In some ways, Barbarosa anticipates the de-mythologizing of Clint Eastwood's Unforgiven, made ten years after this film. After Barbarosa engages in the colorful adventures that fuel his legend—in one scene, he seems to emerge from his own grave as an avenging spirit—he gleefully witnesses his own mythologizing process, at one point eavesdropping on some musicians singing about his latest adventure as avidly as an actor reading a review of his new movie. Again and again, we see how Barbarosa's longevity as a fugitive isn't due to extraordinary prowess (though he is amazingly skilled) so much as his ability to exploit his fearsome reputation. (He defeats one enemy merely by stating matter-of-factly and with supreme confidence that, when he kills the man, where will that leave his family?) And just as Don Braulio needs to keep the myth of Barbarosa alive to keep his family together, Barbarosa needs it just as badly, to give his life meaning and to justify his outlaw existence.
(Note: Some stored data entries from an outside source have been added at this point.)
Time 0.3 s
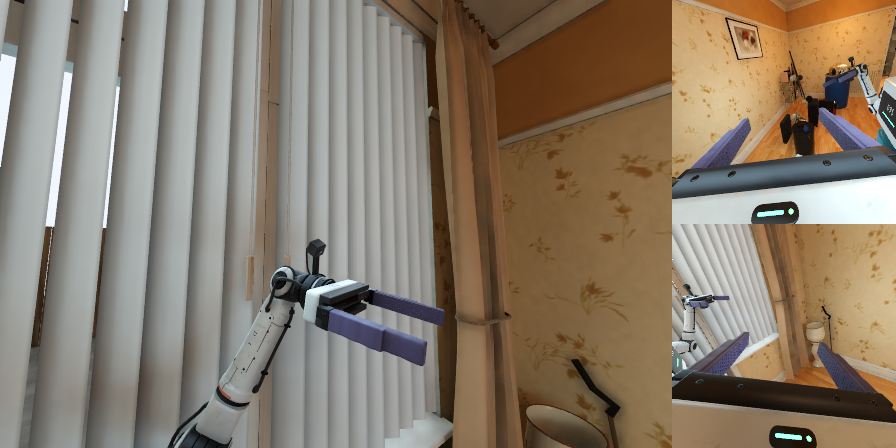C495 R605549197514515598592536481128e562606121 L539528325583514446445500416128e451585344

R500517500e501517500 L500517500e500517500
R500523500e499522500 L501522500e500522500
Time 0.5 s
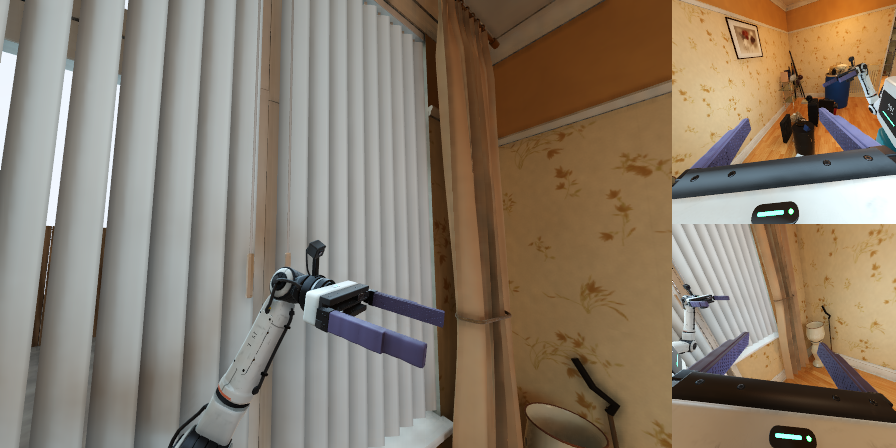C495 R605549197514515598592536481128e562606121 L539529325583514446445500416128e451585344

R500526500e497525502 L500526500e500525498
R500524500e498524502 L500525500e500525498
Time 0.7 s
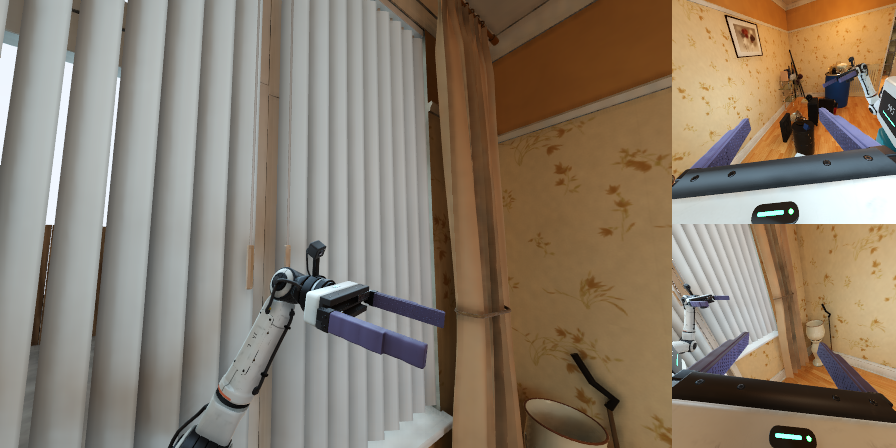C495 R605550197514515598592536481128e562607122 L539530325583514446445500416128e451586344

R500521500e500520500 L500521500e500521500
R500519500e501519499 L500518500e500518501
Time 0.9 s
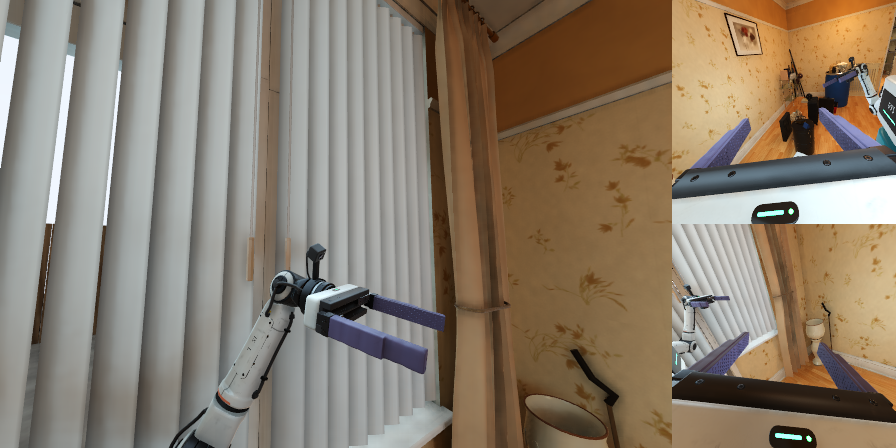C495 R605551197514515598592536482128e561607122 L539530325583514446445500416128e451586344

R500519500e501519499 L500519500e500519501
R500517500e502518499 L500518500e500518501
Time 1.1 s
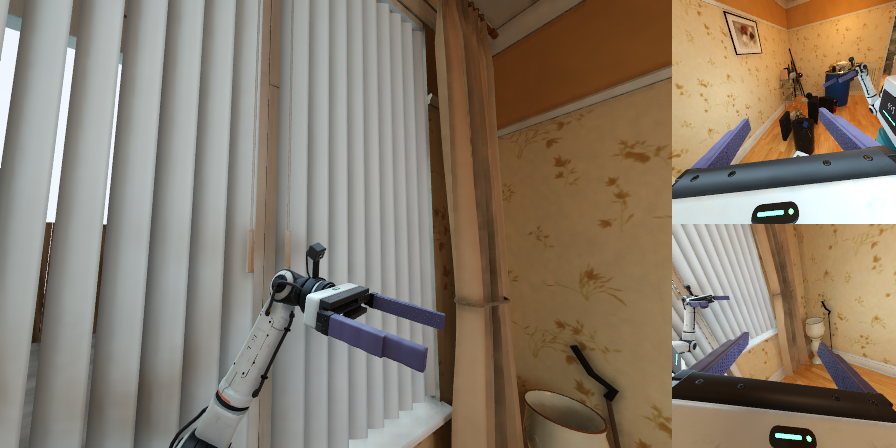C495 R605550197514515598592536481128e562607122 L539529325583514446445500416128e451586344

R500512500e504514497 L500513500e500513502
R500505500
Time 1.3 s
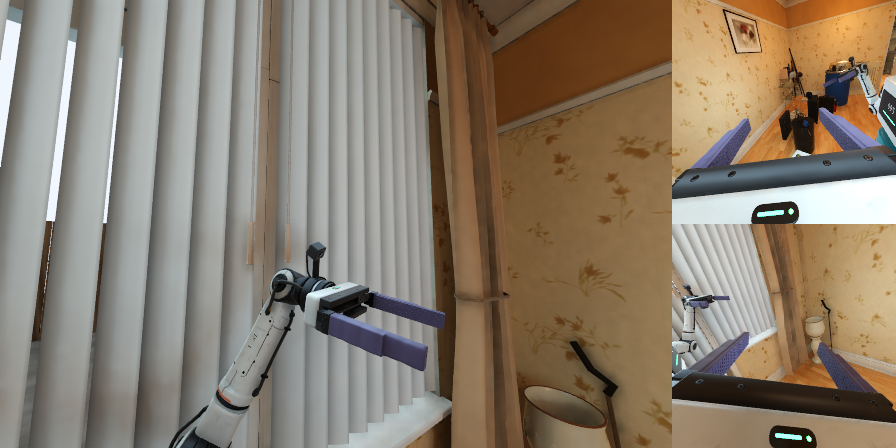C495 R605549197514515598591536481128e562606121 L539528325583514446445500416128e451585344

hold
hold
A movie as fine as Barbarosa deserves an equally fine DVD presentation. But what we get is…well, to quote the Red-Bearded One again, "what cannot be remedied must be endured." The primary offense is an ineptly cropped full-frame transfer, which ruins the film's gorgeous landscape shots, and leaves us with too many scenes that appear to be two noses engaged in heated debate. The print itself is okay for a fairly obscure, non-blockbuster '80s film, with faded but mostly clear, clean images. Barbarosa, set in the south Texas chaparral, isn't exactly a panoply of vivid colors, so the washed-out appearance doesn't detract from the equally washed-out mood of the film. Audio is presented in what's billed as Dolby Digital 2.0 Surround, but which doesn't sound much better than mono, with muddy and distorted patches marring an otherwise acceptable presentation. Bonus features are nonexistent; this is one of those DVDs that boasts "Scene Index" and "Interactive Menus" as special features, so we should be grateful that there are even English subtitles. Oops, sorry, there aren't any subtitles, either. This is as barebones as DVD releases get (the menu looks like an introductory Photoshop project), but about par for the course for an Artisan catalog dump.
The Rebuttal Witnesses
Barbarosa may be a great Western, but it certainly isn't the most audience-friendly Western ever made. It's sedately paced by today's standards, riding at a steady lope that resonates with the languid mood of the south Texas setting. Its moments of action and bloodshed aren't dictated by Hollywood convention, but serve the needs of the story. Schepisi and screenwriter William Wittliff (The Perfect Storm, Lonesome Dove) don't underline every plot development or expository passage, but give the audience enough credit to figure out what's going on. At a mere 90 minutes, Barbarosa doesn't have time to become dull, but viewers more accustomed to overheated theatrics or breakneck pacing in their Westerns may find the film a little slow.
The worst aspect of the film is probably the music. I'm not sure what Schepisi and score composer Bruce Smeaton had in mind, but the music in this film is often weirdly incongruous—whimsical when it should be solemn, overblown when it should be restrained. It's too bad they didn't simply have Willie compose some songs for the soundtrack.
If you're a lover of Westerns, do yourself a favor and check out Barbarosa. Natural, engaging performances, gritty Old West authenticity, and a story that manages to feel familiar and timeless while holding more than one surprise, all combine to make this one of the most compelling, likable entries in the genre.
This court doesn't have nearly enough ass in its britches to convict Barbarosa. Case dismissed.